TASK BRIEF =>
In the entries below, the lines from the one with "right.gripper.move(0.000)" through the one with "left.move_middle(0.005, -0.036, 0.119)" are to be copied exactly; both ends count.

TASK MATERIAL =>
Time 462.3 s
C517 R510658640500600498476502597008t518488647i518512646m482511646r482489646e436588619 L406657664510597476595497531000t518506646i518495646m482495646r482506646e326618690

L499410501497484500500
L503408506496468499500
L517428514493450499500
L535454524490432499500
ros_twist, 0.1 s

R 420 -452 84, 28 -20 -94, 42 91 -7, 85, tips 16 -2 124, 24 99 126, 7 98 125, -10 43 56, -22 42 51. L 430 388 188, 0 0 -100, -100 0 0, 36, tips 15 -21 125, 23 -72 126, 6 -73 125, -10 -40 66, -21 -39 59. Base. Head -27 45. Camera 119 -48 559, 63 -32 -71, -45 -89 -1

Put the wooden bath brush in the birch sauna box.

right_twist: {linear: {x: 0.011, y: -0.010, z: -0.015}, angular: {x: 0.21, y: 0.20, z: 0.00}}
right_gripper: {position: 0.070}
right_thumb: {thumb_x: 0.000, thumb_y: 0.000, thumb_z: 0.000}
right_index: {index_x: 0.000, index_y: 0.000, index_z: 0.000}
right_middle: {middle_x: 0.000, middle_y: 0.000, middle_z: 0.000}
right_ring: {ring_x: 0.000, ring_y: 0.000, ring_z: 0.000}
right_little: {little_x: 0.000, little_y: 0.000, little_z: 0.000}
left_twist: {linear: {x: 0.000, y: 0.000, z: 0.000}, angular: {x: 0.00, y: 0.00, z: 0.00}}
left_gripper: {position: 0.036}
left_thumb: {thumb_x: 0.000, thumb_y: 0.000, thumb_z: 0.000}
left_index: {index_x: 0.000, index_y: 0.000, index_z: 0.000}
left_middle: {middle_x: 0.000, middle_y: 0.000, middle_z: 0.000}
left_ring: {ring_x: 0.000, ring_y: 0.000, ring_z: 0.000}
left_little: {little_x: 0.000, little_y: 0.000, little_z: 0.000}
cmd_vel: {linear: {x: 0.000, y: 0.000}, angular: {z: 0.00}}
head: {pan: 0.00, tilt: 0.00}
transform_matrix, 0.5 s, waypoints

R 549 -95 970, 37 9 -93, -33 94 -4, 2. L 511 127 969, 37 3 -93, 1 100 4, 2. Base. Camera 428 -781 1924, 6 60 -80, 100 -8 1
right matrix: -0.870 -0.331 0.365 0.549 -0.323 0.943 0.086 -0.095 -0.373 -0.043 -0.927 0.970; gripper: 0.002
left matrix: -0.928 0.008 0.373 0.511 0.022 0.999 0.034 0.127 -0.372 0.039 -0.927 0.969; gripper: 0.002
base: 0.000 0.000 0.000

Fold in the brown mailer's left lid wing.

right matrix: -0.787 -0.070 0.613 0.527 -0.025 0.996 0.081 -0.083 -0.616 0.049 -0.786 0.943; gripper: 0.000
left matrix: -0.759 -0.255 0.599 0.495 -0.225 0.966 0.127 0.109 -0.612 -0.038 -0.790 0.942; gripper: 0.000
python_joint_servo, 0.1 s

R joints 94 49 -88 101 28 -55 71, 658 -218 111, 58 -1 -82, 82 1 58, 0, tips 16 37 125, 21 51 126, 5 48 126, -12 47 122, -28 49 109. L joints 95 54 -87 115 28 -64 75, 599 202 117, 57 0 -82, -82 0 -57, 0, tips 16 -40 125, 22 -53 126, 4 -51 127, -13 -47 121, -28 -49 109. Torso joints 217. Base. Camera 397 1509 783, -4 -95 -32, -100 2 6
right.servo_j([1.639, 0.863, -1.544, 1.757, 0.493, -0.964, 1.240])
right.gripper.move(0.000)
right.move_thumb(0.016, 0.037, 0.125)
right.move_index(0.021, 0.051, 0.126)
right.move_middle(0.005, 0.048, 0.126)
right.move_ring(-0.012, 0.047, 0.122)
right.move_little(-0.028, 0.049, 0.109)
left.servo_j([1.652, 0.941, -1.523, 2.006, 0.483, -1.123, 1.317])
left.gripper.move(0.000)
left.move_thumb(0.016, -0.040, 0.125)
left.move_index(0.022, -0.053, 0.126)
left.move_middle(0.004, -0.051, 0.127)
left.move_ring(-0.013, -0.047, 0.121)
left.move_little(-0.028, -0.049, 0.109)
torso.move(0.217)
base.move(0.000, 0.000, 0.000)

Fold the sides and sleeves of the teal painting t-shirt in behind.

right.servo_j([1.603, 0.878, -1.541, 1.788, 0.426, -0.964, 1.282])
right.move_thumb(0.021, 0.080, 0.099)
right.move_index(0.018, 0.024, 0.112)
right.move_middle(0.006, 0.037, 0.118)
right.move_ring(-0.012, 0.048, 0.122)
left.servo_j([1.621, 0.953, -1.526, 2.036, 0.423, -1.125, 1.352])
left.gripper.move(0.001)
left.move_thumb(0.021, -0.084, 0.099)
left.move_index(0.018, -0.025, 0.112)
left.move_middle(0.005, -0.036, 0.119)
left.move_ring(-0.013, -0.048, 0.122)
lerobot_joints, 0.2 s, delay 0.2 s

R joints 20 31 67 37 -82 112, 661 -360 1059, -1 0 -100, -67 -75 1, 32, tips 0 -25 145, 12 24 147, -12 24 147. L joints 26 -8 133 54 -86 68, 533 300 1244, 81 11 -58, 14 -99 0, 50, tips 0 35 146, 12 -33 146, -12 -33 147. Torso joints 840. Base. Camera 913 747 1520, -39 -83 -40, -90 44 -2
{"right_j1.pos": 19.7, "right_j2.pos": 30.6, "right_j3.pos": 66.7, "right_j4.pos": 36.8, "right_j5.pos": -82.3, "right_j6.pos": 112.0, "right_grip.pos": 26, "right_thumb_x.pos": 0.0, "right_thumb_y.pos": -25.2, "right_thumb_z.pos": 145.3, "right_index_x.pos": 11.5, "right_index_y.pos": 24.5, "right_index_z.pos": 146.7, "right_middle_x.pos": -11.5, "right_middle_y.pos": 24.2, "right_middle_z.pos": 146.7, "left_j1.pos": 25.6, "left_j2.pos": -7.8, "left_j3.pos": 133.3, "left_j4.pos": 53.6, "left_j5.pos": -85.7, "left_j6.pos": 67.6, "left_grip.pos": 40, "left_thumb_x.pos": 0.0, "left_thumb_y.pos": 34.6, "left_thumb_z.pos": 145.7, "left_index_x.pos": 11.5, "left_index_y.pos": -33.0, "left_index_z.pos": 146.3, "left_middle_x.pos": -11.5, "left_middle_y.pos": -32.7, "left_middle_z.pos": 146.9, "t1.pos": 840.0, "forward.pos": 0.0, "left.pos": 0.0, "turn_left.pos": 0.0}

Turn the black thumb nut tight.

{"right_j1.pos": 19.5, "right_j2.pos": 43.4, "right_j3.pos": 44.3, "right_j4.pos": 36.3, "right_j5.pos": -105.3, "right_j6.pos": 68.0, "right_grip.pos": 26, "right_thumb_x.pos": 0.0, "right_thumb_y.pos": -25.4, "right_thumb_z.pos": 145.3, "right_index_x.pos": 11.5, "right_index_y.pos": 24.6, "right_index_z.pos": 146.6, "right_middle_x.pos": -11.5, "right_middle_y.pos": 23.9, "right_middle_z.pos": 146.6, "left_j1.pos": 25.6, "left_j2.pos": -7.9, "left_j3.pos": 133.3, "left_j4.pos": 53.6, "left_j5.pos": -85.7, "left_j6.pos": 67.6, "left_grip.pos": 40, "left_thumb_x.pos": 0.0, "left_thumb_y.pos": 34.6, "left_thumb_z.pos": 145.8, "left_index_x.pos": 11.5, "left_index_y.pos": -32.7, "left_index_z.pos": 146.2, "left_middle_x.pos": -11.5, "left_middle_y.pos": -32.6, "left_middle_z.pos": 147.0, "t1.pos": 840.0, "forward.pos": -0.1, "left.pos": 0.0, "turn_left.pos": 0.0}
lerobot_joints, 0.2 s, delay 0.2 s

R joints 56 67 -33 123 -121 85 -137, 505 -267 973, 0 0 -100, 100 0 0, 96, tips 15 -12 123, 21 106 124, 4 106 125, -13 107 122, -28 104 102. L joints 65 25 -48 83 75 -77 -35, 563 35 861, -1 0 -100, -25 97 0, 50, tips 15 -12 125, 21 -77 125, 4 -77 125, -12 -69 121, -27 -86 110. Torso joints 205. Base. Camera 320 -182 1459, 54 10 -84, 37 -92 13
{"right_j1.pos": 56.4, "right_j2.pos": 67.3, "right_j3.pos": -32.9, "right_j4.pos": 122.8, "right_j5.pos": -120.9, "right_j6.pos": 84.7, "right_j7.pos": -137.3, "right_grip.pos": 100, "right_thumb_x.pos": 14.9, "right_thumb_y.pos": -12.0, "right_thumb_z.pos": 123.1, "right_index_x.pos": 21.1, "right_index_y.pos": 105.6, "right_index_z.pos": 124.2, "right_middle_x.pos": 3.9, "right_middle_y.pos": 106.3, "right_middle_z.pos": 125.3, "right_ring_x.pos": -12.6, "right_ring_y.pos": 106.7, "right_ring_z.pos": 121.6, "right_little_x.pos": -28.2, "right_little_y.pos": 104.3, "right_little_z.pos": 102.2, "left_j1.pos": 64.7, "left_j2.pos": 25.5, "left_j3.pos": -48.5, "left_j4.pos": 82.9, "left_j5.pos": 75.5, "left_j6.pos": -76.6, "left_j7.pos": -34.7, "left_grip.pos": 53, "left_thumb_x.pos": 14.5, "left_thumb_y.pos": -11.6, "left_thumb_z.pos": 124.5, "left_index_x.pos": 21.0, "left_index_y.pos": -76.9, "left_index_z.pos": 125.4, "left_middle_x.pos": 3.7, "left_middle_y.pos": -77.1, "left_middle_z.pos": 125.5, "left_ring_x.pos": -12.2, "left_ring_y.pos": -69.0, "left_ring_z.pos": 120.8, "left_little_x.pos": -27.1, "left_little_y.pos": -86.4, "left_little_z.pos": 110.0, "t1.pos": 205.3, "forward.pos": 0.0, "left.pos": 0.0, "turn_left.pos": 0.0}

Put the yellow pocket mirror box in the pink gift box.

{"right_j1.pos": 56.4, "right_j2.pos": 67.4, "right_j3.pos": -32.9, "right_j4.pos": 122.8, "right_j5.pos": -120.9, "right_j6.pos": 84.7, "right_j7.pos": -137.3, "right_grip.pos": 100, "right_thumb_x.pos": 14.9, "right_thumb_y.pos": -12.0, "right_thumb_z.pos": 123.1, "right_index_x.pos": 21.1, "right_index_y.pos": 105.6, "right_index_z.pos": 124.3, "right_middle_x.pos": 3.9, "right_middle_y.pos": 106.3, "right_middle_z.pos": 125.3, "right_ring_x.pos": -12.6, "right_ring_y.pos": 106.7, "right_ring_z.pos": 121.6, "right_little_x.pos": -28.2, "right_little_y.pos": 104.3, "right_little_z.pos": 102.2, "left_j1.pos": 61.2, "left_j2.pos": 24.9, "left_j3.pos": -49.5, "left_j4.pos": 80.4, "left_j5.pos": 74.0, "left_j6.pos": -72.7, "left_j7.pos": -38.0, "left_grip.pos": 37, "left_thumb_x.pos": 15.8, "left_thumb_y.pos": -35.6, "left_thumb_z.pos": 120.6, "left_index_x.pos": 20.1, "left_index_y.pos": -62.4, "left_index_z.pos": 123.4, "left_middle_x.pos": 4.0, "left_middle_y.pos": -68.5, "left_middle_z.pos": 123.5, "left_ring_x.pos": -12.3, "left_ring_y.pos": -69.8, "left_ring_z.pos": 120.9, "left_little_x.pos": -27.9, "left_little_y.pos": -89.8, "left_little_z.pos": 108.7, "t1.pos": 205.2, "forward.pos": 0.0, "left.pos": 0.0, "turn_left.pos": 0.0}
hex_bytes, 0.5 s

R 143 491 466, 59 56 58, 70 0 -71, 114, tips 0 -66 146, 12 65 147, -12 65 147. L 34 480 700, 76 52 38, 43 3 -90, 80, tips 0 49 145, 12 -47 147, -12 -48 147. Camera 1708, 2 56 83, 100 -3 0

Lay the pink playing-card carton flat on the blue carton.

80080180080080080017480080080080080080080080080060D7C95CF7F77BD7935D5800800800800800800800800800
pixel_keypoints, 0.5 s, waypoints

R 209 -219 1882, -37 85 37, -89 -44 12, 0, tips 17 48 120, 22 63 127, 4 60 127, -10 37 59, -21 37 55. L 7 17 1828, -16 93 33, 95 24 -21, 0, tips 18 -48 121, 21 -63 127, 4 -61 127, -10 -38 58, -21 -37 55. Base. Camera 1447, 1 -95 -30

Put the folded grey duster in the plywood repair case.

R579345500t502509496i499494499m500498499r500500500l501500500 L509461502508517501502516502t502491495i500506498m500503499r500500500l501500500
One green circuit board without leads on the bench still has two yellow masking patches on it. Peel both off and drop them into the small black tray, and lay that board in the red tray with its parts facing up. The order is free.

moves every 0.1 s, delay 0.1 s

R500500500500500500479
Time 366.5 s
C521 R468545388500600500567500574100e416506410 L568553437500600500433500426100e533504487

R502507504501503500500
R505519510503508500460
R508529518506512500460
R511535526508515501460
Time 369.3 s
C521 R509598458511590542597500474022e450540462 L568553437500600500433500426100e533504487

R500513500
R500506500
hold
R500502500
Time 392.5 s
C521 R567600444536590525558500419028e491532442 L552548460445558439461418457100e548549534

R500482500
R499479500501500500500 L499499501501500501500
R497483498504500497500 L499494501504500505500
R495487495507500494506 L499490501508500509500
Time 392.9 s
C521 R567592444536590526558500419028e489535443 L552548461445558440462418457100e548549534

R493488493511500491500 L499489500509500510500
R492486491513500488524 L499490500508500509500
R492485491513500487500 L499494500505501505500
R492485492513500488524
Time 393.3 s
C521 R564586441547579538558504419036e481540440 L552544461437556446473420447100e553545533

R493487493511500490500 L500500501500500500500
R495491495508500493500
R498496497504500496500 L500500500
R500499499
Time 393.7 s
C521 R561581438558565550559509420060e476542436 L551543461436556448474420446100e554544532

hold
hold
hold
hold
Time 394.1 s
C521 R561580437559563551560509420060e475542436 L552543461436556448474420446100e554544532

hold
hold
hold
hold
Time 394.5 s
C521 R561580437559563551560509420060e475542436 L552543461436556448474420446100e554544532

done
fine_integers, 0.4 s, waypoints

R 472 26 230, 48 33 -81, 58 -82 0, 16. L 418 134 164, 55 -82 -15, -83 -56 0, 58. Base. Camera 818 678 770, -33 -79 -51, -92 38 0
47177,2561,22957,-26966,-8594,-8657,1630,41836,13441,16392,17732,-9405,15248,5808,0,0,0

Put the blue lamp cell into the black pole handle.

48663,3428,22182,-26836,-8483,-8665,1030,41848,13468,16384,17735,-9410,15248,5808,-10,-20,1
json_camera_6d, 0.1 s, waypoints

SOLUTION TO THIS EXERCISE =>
right.gripper.move(0.000)
right.move_thumb(0.016, 0.037, 0.125)
right.move_index(0.021, 0.051, 0.126)
right.move_middle(0.005, 0.048, 0.126)
right.move_ring(-0.012, 0.047, 0.122)
right.move_little(-0.028, 0.049, 0.109)
left.servo_j([1.652, 0.941, -1.523, 2.006, 0.483, -1.123, 1.317])
left.gripper.move(0.000)
left.move_thumb(0.016, -0.040, 0.125)
left.move_index(0.022, -0.053, 0.126)
left.move_middle(0.004, -0.051, 0.127)
left.move_ring(-0.013, -0.047, 0.121)
left.move_little(-0.028, -0.049, 0.109)
torso.move(0.217)
base.move(0.000, 0.000, 0.000)

Fold the sides and sleeves of the teal painting t-shirt in behind.

right.servo_j([1.603, 0.878, -1.541, 1.788, 0.426, -0.964, 1.282])
right.move_thumb(0.021, 0.080, 0.099)
right.move_index(0.018, 0.024, 0.112)
right.move_middle(0.006, 0.037, 0.118)
right.move_ring(-0.012, 0.048, 0.122)
left.servo_j([1.621, 0.953, -1.526, 2.036, 0.423, -1.125, 1.352])
left.gripper.move(0.001)
left.move_thumb(0.021, -0.084, 0.099)
left.move_index(0.018, -0.025, 0.112)
left.move_middle(0.005, -0.036, 0.119)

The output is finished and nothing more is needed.